As características mentais geralmente denominadas analíticas são, em si mesmas, pouco suscetíveis a uma análise. Podemos apreciá-las somente através de seus efeitos. Sabemos delas, entre outras coisas, que quando possuídas em grau incomum, sempre são, para seu possuidor, uma fonte do mais vivo prazer. Assim como o homem robusto vibra em sua força e habilidade física, dedicando-se com entusiasmo aos exercícios que põem seus músculos em ação, assim o analista se glorifica naquela atividade moral que desembaraça e deslinda. Encontra prazer até mesmo nas ocupações mais triviais que lhe permitam exercer seus talentos. Ama os enigmas, os paradoxos e os hieróglifos; exibe, na solução de cada mistério, um grau de acurácia que parece sobrenatural às pessoas de compreensão mais ordinária. Seus resultados, ainda que obtidos através da própria alma e essência do método, apresentam, de fato, todo o aspecto da intuição.
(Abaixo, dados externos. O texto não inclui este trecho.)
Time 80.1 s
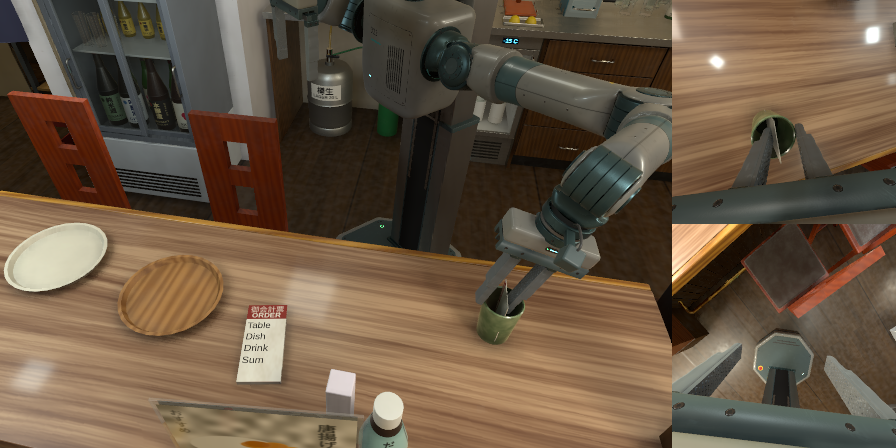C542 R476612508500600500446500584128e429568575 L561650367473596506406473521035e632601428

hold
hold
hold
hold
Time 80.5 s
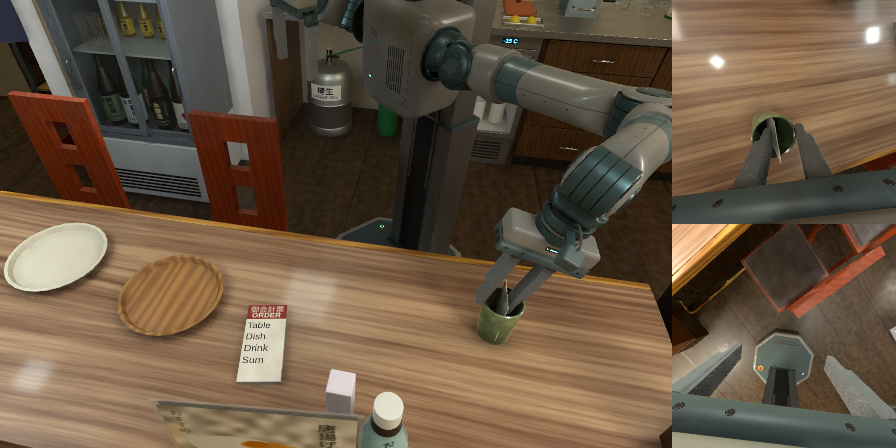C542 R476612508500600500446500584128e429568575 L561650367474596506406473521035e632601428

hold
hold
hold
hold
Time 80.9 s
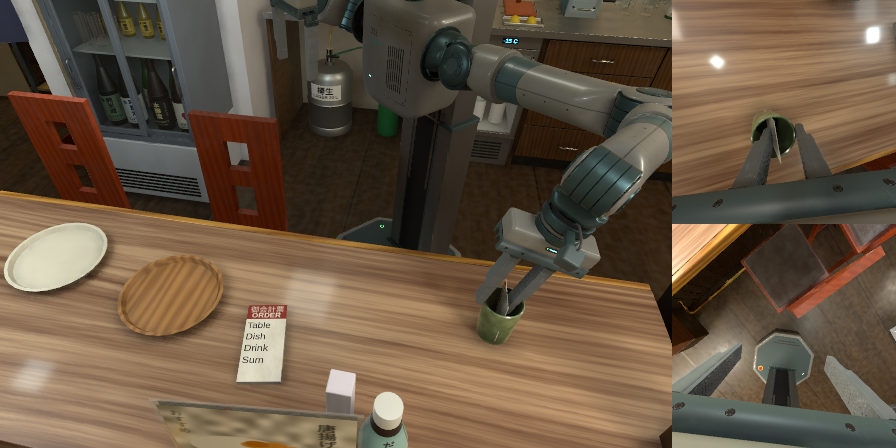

A faculdade da resolução de problemas possivelmente é muito fortalecida pelo estudo das matemáticas, especialmente pelo mais elevado de seus ramos, o qual, injustamente, apenas em função de suas operações de revisão dos fatos, vem sendo chamado de análise, como se fosse somente isso. Todavia, calcular não é o mesmo que analisar. Um enxadrista, por exemplo, calcula sempre, sem se esforçar por efetuar análises. Segue-se que o jogo de xadrez, em seus efeitos sobre o caráter mental, é em grande parte mal compreendido. Não me disponho agora a escrever um tratado, mas estou simplesmente prefaciando uma narrativa um tanto peculiar através de observações bastante casuais; aproveitarei a ocasião, portanto, para afirmar que os poderes mais altos do intelecto reflexivo são exercitados de forma mais decidida e mais útil através do humilde jogo de damas do que pela frivolidade elaborada do xadrez. Neste último, em que as peças têm movimentos diferentes e bizarros, com valores os mais diversos e variados, aquilo que é somente complexo provoca o engano (um erro bastante comum) de parecer profundo. O que entra principalmente no jogo é a atenção. Se falhar por um momento, o jogador se distrai e comete um erro para seu prejuízo ou derrota final. Uma vez que os movimentos possíveis não somente são numerosos como labirínticos, a possibilidade de ocorrência de tais distrações é multiplicada; em nove casos em dez, o vencedor não é o jogador mais inteligente, mas sim o mais concentrado. No jogo de damas, ao contrário, em que os movimentos são sempre os mesmos e existe muito pouca variação, as probabilidades de um movimento inadvertido são diminuídas e a mera atenção fica relativamente fora do jogo, as vantagens obtidas por qualquer um dos parceiros são conseguidas através de maior perspicácia. Para sermos menos abstratos, vamos supor um jogo em que as peças sejam reduzidas a quatro damas e no qual, naturalmente, não se espere qualquer distração. É óbvio que aqui a vitória pode ser decidida (uma vez que os adversários têm peças absolutamente iguais) somente através de algum movimento muito elaborado, resultado de um grande esforço intelectual. Sem possuir mais recursos do que ele, o analista se lança no espírito de seu oponente, identifica-se com ele e, com alguma frequência, observa de relance o único método (algumas vezes absurdamente simples) através do qual pode seduzi-lo a cometer um erro ou apressar-se a fazer um cálculo errado.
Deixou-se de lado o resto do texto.